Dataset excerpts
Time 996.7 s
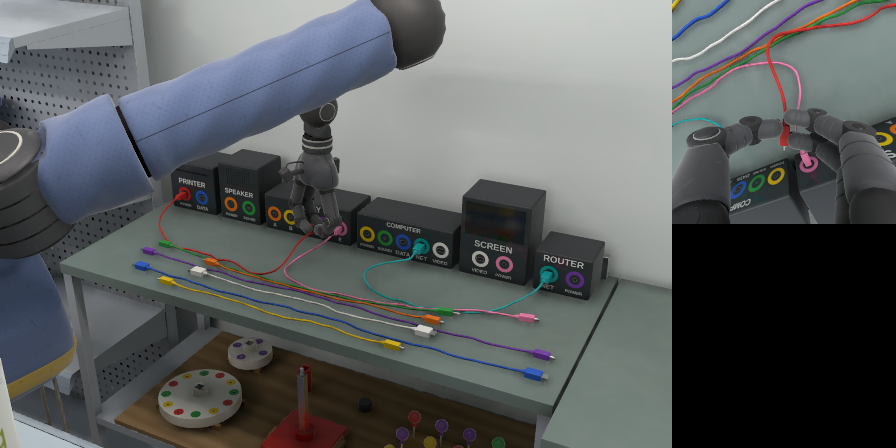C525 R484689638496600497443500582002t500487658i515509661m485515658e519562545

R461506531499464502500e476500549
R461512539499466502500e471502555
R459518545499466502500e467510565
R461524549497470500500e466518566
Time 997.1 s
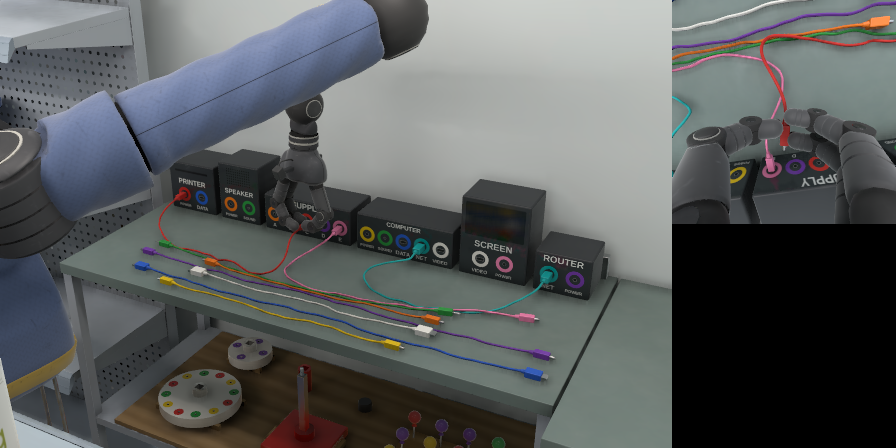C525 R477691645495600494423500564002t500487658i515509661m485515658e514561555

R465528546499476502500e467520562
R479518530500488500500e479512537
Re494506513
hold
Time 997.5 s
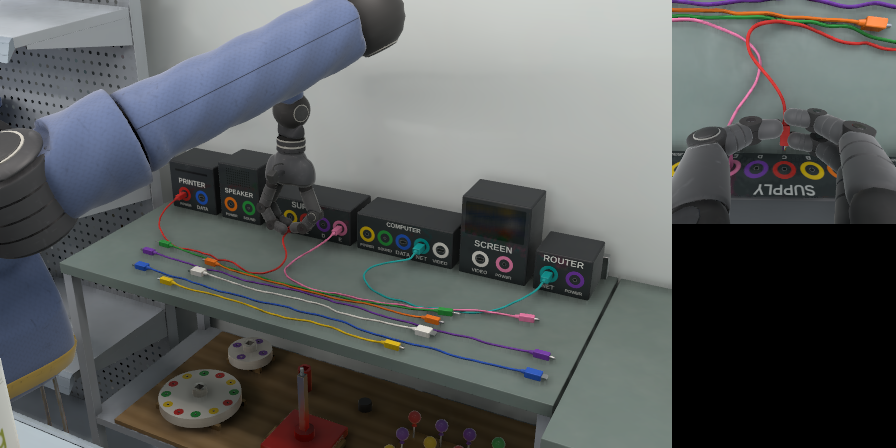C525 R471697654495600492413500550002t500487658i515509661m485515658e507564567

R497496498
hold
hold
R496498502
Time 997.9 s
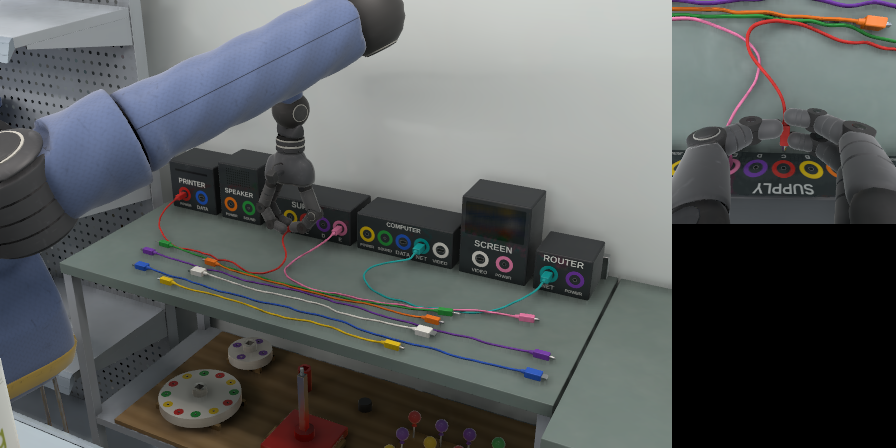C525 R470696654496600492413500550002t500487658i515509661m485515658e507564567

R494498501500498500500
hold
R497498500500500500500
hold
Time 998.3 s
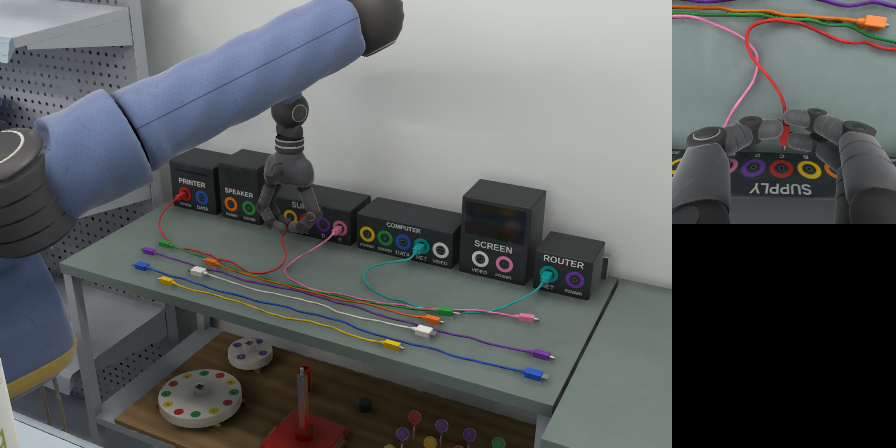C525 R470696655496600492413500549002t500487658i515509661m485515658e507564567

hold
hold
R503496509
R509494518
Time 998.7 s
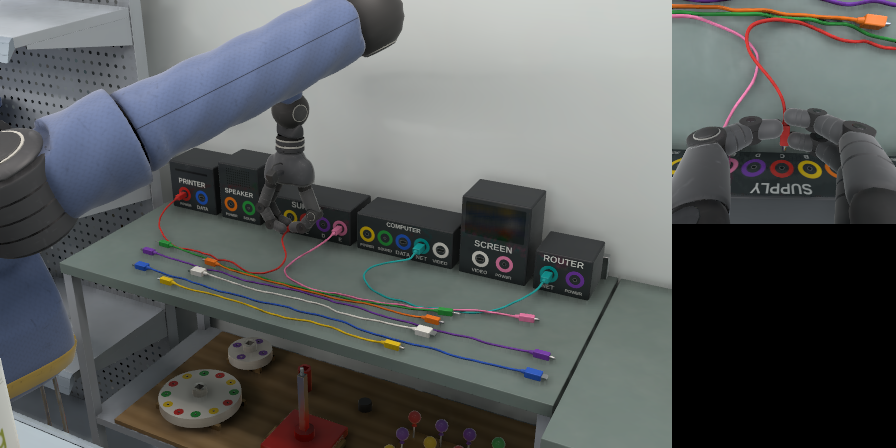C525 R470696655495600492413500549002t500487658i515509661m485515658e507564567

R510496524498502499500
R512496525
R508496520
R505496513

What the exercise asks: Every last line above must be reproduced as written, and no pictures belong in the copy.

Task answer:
Time 996.7 s
C525 R484689638496600497443500582002t500487658i515509661m485515658e519562545

R461506531499464502500e476500549
R461512539499466502500e471502555
R459518545499466502500e467510565
R461524549497470500500e466518566
Time 997.1 s
C525 R477691645495600494423500564002t500487658i515509661m485515658e514561555

R465528546499476502500e467520562
R479518530500488500500e479512537
Re494506513
hold
Time 997.5 s
C525 R471697654495600492413500550002t500487658i515509661m485515658e507564567

R497496498
hold
hold
R496498502
Time 997.9 s
C525 R470696654496600492413500550002t500487658i515509661m485515658e507564567

R494498501500498500500
hold
R497498500500500500500
hold
Time 998.3 s
C525 R470696655496600492413500549002t500487658i515509661m485515658e507564567

hold
hold
R503496509
R509494518
Time 998.7 s
C525 R470696655495600492413500549002t500487658i515509661m485515658e507564567

R510496524498502499500
R512496525
R508496520
R505496513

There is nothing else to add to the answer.